It was especially niccceeee because Garfield is the most jampacked, overcrowded high school in Seattle. I figured there wasn't much I could add about the sway sports holds in schools and society that wasn't summed up best by that one tweet.

But as he says, last week the class cuts started at Garfield.

"At Garfield, budget cuts are being translated to cuts in Advanced Placement courses and other classes, including the cancellation of AP Calculus BC, reductions in sections of AP Chemistry, and AP Spanish," read a bulletin from a parents' group. (italics his)

Translation: After finding the wherewithal to gin up a three-person Spanish class so the star player can remain eligible to play ball in college, the school now is cutting back on the Spanish classes needed for scores of kids to do academics in college.

So how did Ted Howard, the principal at Garfield, explain the special Spanish class?

The Garfield principal's defense was he created the special Spanish class because he "felt we owed those kids and parents credit and also an education."

I'm sorry.   Did Tony and his friends not have the opportunity to take a regular Spanish class?  Yes.  So why the "special" class?  Is this kind of owed help available to every single student in the school who manages to fail a class?  (I'm sure UW will continue this treatment when Tony gets there as well.)
As Danny says, one other thing got missed:

Speaking of stars, did you see the other news about Garfield? It barely made a blip. It was just announced Garfield had more National Merit scholarship winners than any other public high school in the state.

I've met Mr. Howard and he's a good guy and it's a big school.  But this is unacceptable.  What is the district's response to this?
And yet they fired Martin Floe but Ted Howard is still sitting in his $120M school.  (The irony here is that Martin Floe, in yet another heroic effort, has been through BTA/BEX fix after fix.  He had to wait out neighbors on the decision about whether to cut a grove of trees for a new addition.  And yet, Ingraham will never get the rebuilt that nearly every other high school received because of all the "fixes" done over the years.  It's a strange thing.)


Po3 said…
Mr. Howard does not feel that he owes anything to the nearly 200 students impacted by the cuts?

And wasn't this special class created after the fake class/grade was daylighted?
Sue said…
This was my question as well. I do not have students at Garfield or Ingraham - but I wondered why the principal at Ingraham was fired, and the principal at Garfield was not.
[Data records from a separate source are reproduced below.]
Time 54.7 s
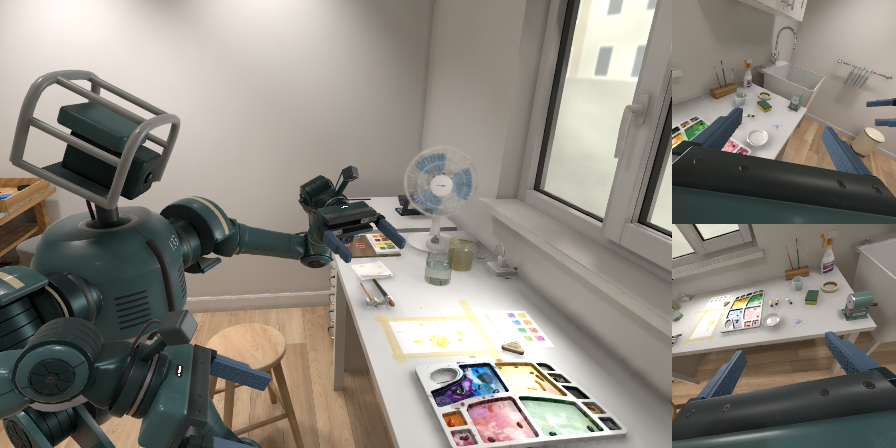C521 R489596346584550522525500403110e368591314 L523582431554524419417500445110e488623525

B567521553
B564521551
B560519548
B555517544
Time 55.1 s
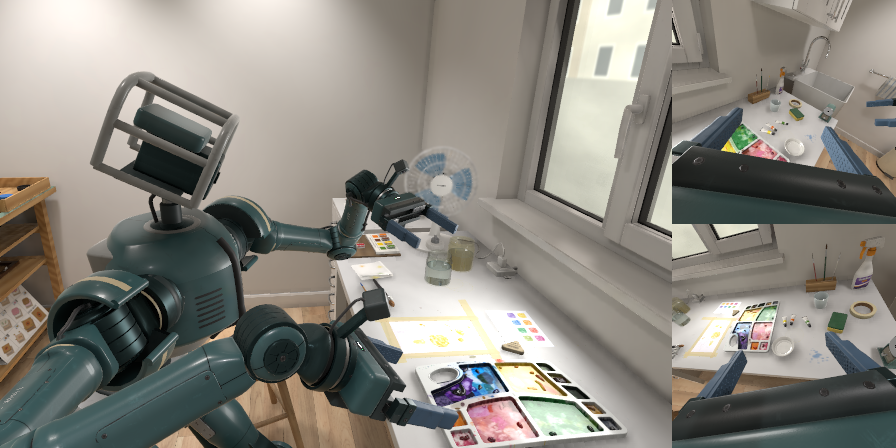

It seems to me that there is clear and admitted evidence of misconduct on the part of the Garfield principal, but he gets to keep his job. Why?

(I also wondered why this kid gets to keep his spot at UW, when so many qualified students who actually worked hard in school, and deserve a spot at UW were denied one. Oh yes, silly me. Because athletes are more important than the rest of us. How could I forget that)
Greg said…
This brings up a question, what reason has the district given for its decisions of what to cut and what not to cut at Garfield? The AP course cuts seem like they were justified by the usual crisis politics -- Emergency! We need to act! No time to discuss it! -- with little discussion of what alternatives there were.

Like Danny Westneat, I would think academics should be the last thing to be cut, protected until the end, only cut after everything else is torn to the bone. Is that not the opinion of the vast majority of parents?

Was there discussion of Garfield cuts before this decision was done? Is Garfield's budget publicly available? I can't seem to find it. Are there any surveys of what parents would prefer to be cut? I can't seem to find that either. I would be very surprised if protecting academics was not the top priority for almost all parents, but perhaps I am missing information?
Anonymous said…
Mr. Howard may seem nice enough, but his primary skill in live is ducking tough choices and then blaming the outcome on others. He has been up to his eyeballs in lying for the Wrotens ever since Tony's grandma moved and they could use her address any more to pretend that they lived in district. Why does he survive? Let's start with how did he get to be an administrator WITHOUT the required teaching time in the first place.

SPS has always had two sets of rules, one for the people who have connections like Mr. Howard (son of a long time SPS principal, brother-in-law of another administrator, and ex-brother in-law of crack dealer/district paralegal Ronnie Bryant) and one for people who don't. Not to say that Martin Floe didn't get a pass on things, his downfall was that his patron Steve Wilson was ousted as CAO.

At best, Ted Howard should be fired for being wasteful. A small amount of digging (i.e. a public records request for any email he has ever sent or recieved about Tony Wroten or the AD who is taking the fall for him) will probably uncover that he should be fired for dishonesty. And it should reveal who else has been covering up the backroom deals at Garfield (like Ammon McWashington).

-Just Sayin
basically said…
The injustice of this entire situation makes me sick. I have nothing more eloquent to say than that. The mind boggles.
Where is the money from the Supplemental Levy that we were told by Lisa McFarlane of LEV and Sharon Rodgers of the SCPTSA and Peter Maier that would be used to protect cuts from the classroom?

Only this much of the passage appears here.